Efficiently process webdatasets
Before training, you will need to select the subset of samples you wish to use. Given a set of chosen samples, we create new shards with only those samples, which the train ing code then consumes.
Each sample in our pool has a unique identifier, which is present in the metadata parquets, and in the json
files inside the .tar
shards.
The format describing the subset of samples should be a numpy array of dtype numpy.dtype("u8,u8")
(i.e. a structured array of pairs of unsigned 64-bit integers), with shape (subset_size,)
, containing a list of uid
s (128-bit hashes from the parquet files) in lexicographic sorted order, saved to disk in either npy
format or memory-mapped format.
For instance, if you have a list of uids uids = ['139e4a9b22a614771f06c700a8ebe150', '6e356964a967af455c8016b75d691203']

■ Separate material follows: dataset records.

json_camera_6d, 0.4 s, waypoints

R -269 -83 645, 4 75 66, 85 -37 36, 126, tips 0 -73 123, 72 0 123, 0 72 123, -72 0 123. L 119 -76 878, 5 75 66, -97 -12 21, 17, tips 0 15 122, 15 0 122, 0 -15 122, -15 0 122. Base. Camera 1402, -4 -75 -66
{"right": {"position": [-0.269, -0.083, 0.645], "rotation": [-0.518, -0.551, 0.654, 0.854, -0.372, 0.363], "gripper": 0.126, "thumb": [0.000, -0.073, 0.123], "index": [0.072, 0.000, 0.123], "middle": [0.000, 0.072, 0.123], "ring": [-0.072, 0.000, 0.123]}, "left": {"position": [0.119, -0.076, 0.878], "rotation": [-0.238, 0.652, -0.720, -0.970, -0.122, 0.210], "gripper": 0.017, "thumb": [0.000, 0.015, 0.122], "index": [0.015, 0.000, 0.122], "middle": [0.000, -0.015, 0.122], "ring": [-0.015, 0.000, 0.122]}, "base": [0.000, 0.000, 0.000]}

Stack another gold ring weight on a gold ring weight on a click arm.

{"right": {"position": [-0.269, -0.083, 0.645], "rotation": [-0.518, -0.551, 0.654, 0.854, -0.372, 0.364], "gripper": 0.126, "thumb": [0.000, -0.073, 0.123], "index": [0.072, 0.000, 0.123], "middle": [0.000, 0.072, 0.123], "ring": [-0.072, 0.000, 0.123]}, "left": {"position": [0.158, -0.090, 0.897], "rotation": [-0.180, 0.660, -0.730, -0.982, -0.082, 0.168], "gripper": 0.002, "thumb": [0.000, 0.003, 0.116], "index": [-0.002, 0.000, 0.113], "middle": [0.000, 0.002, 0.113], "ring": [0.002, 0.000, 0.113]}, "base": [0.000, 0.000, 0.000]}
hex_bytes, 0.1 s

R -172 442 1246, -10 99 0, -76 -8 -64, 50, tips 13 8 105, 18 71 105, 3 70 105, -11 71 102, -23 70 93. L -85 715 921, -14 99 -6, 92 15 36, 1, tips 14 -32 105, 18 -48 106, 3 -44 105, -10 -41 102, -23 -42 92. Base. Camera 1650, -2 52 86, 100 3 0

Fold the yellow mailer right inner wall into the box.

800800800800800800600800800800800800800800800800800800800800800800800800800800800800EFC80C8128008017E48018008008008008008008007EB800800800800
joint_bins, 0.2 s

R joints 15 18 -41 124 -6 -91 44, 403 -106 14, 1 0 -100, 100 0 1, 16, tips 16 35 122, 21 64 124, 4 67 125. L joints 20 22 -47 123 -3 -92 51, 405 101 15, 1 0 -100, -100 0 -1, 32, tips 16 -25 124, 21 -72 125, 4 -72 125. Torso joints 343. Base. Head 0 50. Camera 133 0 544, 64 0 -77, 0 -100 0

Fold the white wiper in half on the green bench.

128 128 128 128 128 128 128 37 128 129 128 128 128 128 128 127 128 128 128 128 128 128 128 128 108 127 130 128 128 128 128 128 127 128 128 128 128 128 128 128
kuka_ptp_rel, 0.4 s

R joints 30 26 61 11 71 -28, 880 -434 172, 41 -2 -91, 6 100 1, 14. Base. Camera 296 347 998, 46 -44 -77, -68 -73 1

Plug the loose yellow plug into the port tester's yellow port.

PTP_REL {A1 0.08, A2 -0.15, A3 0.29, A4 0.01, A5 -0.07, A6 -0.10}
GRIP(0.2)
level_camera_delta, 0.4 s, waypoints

, you can store them by running the following python code:
processed_uids = np.array([(int(uid[:16], 16), int(uid[16:32], 16)) for uid in uids], np.dtype("u8,u8"))
processed_uids.sort()
np.save(out_filename, processed_uids)
After creating a subset, you may invoke the resharder to build the subset shards in $output_dir
like so:
python resharder.py -i $download_dir -o $output_dir -s $subset_file
If desired, the resharder can be run in parallel on multiple nodes. The easiest way to do so is to split the input directory into smaller subfolders with fewer shards, and run separate resharder jobs for each of them, each with to separate output directories.